Thirdly, a collection of passages, both prose and verse, from books other than the Bible. There is not perhaps much, in what is called 'un-inspired' literature (a misnomer, I hold: if Shakespeare was not inspired, one may well doubt if any man ever was), that will bear the process of being pondered over, a hundred times: still there are such passages--enough, I think, to make a goodly store for the memory.
These two books of sacred, and secular, passages for memory--will serve other good purposes besides merely occupying vacant hours: they will help to keep at bay many anxious thoughts, worrying thoughts, uncharitable thoughts, unholy thoughts. Let me say this, in better words than my own, by copying a passage from that most interesting book, Robertson's Lectures on the Epistles to the Corinthians, Lecture XLIX. "If a man finds himself haunted by evil desires and unholy images, which will generally be at periodical hours, let him commit to memory passages of Scripture, or passages from the best writers in verse or prose. Let him store his mind with these, as safeguards to repeat when he lies awake in some restless night, or when despairing imaginations, or gloomy, suicidal thoughts, beset him. Let these be to him the sword, turning everywhere to keep the way of the Garden of Life from the intrusion of profaner footsteps."
Fourthly, a "Shakespeare" for girls: that is, an edition in which everything, not suitable for the perusal of girls of (say) from 10 to 17, should be omitted. Few children under 10 would be likely to understand or enjoy the greatest of poets: and those, who have passed out of girlhood, may safely be left to read Shakespeare, in any edition, 'expurgated' or not, that they may prefer: but it seems a pity that so many children, in the intermediate stage, should be debarred from a great pleasure for want of an edition suitable to them. Neither Bowdler's, Chambers's, Brandram's, nor Cundell's 'Boudoir' Shakespeare, seems to me to meet the want: they are not sufficiently 'expurgated.' Bowdler's is the most extraordinary of all: looking through it, I am filled with a deep sense of wonder, considering what he has left in, that he should have cut anything out! Besides relentlessly erasing all that is unsuitable on the score of reverence or decency, I should be inclined to omit also all that seems too difficult, or not likely to interest young readers. The resulting book might be slightly fragmentary: but it would be a real treasure to all British maidens who have any taste for poetry.
If it be needful to apologize to any one for the new departure I have taken in this story--by introducing, along with what will, I hope, prove to be acceptable nonsense for children, some of the graver thoughts of human life--it must be to one who has learned the Art of keeping such thoughts wholly at a distance in hours of mirth and careless ease. To him such a mixture will seem, no doubt, ill-judged and repulsive. And that such an Art exists I do not dispute: with youth, good health, and sufficient money, it seems quite possible to lead, for years together, a life of unmixed gaiety--with the exception of one solemn fact, with which we are liable to be confronted at any moment, even in the midst of the most brilliant company or the most sparkling entertainment.

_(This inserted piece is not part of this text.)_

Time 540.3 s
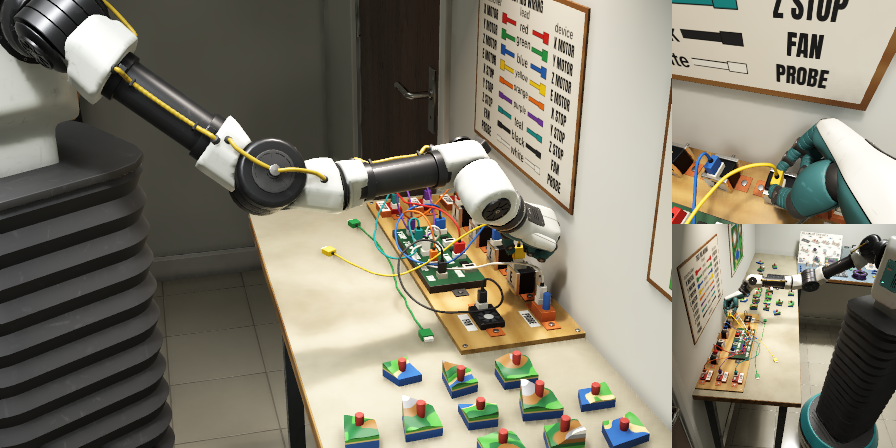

A man may fix his own times for admitting serious thought, for attending public worship, for prayer, for reading the Bible: all such matters he can defer to that 'convenient season', which is so apt never to occur at all: but he cannot defer, for one single moment, the necessity of attending to a message, which may come before he has finished reading this page,' this night shalt thy soul be required of thee.'
The ever-present sense of this grim possibility has been, in all ages, 1 an incubus that men have striven to shake off. Few more interesting subjects of enquiry could be found, by a student of history, than the various weapons that have been used against this shadowy foe. Saddest of all must have been the thoughts of those who saw indeed an existence beyond the grave, but an existence far more terrible than annihilation--an existence as filmy, impalpable, all but invisible spectres, drifting about, through endless ages, in a world of shadows, with nothing to do, nothing to hope for, nothing to love! In the midst of the gay verses of that genial 'bon vivant' Horace, there stands one dreary word whose utter sadness goes to one's heart. It is the word 'exilium' in the well-known passage

Omnes eodem cogimur, omnium
Versatur urna serius ocius
Sors exitura et nos in aeternum
Exilium impositura cymbae.

Yes, to him this present life--spite of all its weariness and all its sorrow--was the only life worth having: all else was 'exile'! Does it not seem almost incredible that one, holding such a creed, should ever have smiled?
And many in this day, I fear, even though believing in an existence beyond the grave far more real than Horace ever dreamed of, yet regard it as a sort of 'exile' from all the joys of life, and so adopt Horace's theory, and say 'let us eat and drink, for to-morrow we die.'
We go to entertainments, such as the theatre--I say 'we', for I also go to the play, whenever I get a chance of seeing a really good one and keep at arm's length, if possible, the thought that we may not return alive. Yet how do you know--dear friend, whose patience has carried you through this garrulous preface that it may not be your lot, when mirth is fastest and most furious, to feel the sharp pang, or the deadly faintness, which heralds the final crisis--to see, with vague wonder, anxious friends bending over you to hear their troubled whispers perhaps yourself to shape the question, with trembling lips, "Is it serious?", and to be told "Yes: the end is near" (and oh, how different all Life will look when those words are said!)--how do you know, I say, that all this may not happen to you, this night?
And dare you, knowing this, say to yourself "Well, perhaps it is an immoral play: perhaps the situations are a little too 'risky', the dialogue a little too strong, the 'business' a little too suggestive.
I don't say that conscience is quite easy: but the piece is so clever, I must see it this once! I'll begin a stricter life to-morrow." To-morrow, and to-morrow, and tomorrow!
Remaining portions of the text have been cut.